Ursini explica que essas normas complicam conforme a faixa que a empresa se enquadra. “Se você sai da classificação do Simples Nacional para Médio Porte, há cada vez mais e mais normas, favorecendo corrupção”.
A desoneração da folha de salários seria uma das soluções mais rápidas, por parte do governo, para melhorar a vida do empresário e facilitar a contratação, segundo a professora do Instituto de Pós-Graduação e Pesquisa em Administração da Universidade Federal do Rio de Janeiro, Margarida Gutierrez.
Para a economista, o Governo Federal ajudaria muito se fizesse a desoneração da folha de mais setores, com mais agilidade.
A demora na assinatura da prorrogação da deso-neração da folha ameaçou prejudicar a preservação de empregos, segundo a Confederação Nacional da Indústria. A medida, adotada em 2020 por conta da pandemia de coronavírus, foi extendida até o fim de 2021.
Preço alto
O custo do empregado pelo regime das Consolidação das Leis do Trabalho (CLT) é quase o dobro de seu salário, segundo Margarida. No entanto, diz, a desoneração da folha em mais setores já aliviaria essa pressão.
“Guedes tentou desonerar a folha, fazer um imposto digital.
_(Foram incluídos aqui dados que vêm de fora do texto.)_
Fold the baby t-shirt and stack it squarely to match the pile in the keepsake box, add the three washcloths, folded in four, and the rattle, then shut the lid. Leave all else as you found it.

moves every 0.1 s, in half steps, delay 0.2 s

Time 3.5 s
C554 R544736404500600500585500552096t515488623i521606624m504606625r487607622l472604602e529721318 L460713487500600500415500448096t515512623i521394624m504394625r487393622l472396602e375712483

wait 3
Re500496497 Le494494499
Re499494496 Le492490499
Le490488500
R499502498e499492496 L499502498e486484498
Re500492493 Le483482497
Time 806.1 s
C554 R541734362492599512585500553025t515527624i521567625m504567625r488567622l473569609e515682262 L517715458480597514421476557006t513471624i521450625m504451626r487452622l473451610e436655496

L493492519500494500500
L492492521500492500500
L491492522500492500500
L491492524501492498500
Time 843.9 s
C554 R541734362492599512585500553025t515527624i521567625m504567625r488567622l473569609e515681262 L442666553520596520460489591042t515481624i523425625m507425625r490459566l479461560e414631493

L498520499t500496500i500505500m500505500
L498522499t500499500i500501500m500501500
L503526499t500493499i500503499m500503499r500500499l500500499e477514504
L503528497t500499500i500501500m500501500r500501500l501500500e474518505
Não é o melhor imposto, mas foi malvisto e Bolsonaro desistiu”, diz ela.
Margarida cita o exemplo do Simples Nacional, que foi criado para incentivar microempresas em 1996. “Nele, micro e pequenas empresas, ao invés de pagarem oito tipos de impostos, pagam um. No entanto, a exceção virou regra. Hoje, 74% das empresas brasileiras estão no Simples”.
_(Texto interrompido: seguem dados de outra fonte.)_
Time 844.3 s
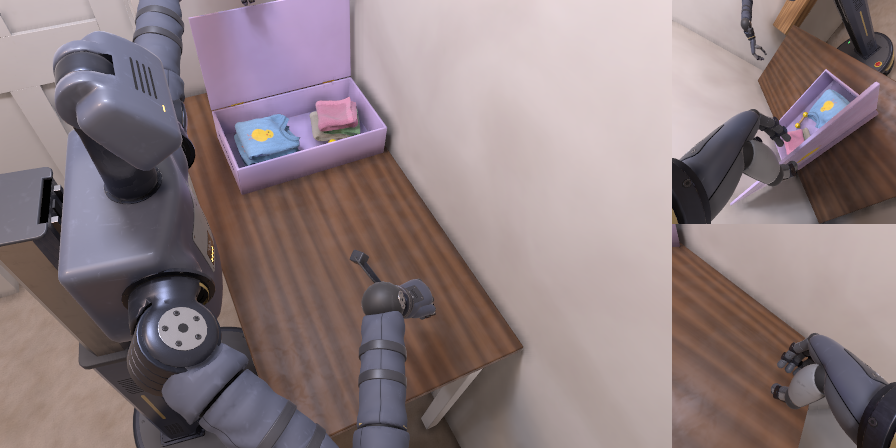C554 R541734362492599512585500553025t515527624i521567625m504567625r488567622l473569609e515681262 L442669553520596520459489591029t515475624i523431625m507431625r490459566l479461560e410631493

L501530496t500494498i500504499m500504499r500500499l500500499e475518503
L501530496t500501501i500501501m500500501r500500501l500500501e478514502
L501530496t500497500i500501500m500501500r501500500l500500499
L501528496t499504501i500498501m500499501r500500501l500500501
Esse sistema incentiva a empresa a ficar pequena porque, ao invés de crescer, ela cria uma nova, gerando ineficiência, segundo a economista. Pelo sistema atual, ao invés do custo médio da empresa cair quando ela cresce, aumenta, explica ela.
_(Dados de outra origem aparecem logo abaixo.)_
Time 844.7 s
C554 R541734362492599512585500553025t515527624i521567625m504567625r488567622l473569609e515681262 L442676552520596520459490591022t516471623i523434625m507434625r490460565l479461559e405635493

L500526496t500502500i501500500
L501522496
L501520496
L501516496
“A empresa não quer crescer para não sair do Simples. E o MEI acontece o mesmo”, diz, referindo-se ao Microempreendedor Individual, regime criado em 2008. Nele, há imposto reduzido com intuito de regularizar negócios informais com até um funcionário.
Sonegação
Na prática, o MEI hoje serve de atalho, diz o empresário André Ursini. Ele afirma que empresas estabelecem contratos via CLT para funcionários da base. Cargos de gerência viram MEIs que recebem um salário maior com custo mais baixo à empresa.
“O nosso sistema protege quem está no mercado formal de trabalho, mas impede os informais de entrarem, por isso nossa mobilidade de mão de obra é tão baixa. Contratar custa e demitir também. São pseudodireitos, que tornam o trabalho mais rígido e menos funcional. Mais flexibilidade no mercado de trabalho, que passa pela desoneração, ia causar um aumento dos salários naturalmente”, conclui.
Bolsonaro
Durante a coletiva de imprensa na Vila Belmiro, após o jogobeneficente Natal Sem Fome, no dia 28, Bolsonaro disse, emresposta a questionamento de A Tribuna sobre o auxílio emergencial,que “o melhor auxílio que pode dar para as pessoas é o emprego”. Perguntado, então, se achava o valor do salário mínimo insuficiente para resolver uma situação familiar, se exaltou, afirmando que falaria ao Ministro da Economia, Paulo Guedes, para criar o programa “Minha Primeira Empresa”. “Você (repórter) faz o seguinte, sai da sua televisão, abre sua empresa e contrata alguém pagando R$ 10 mil por mês para você ver comoé fácil a vida do patrão. Não é fácil ser empresário no Brasil”, disse.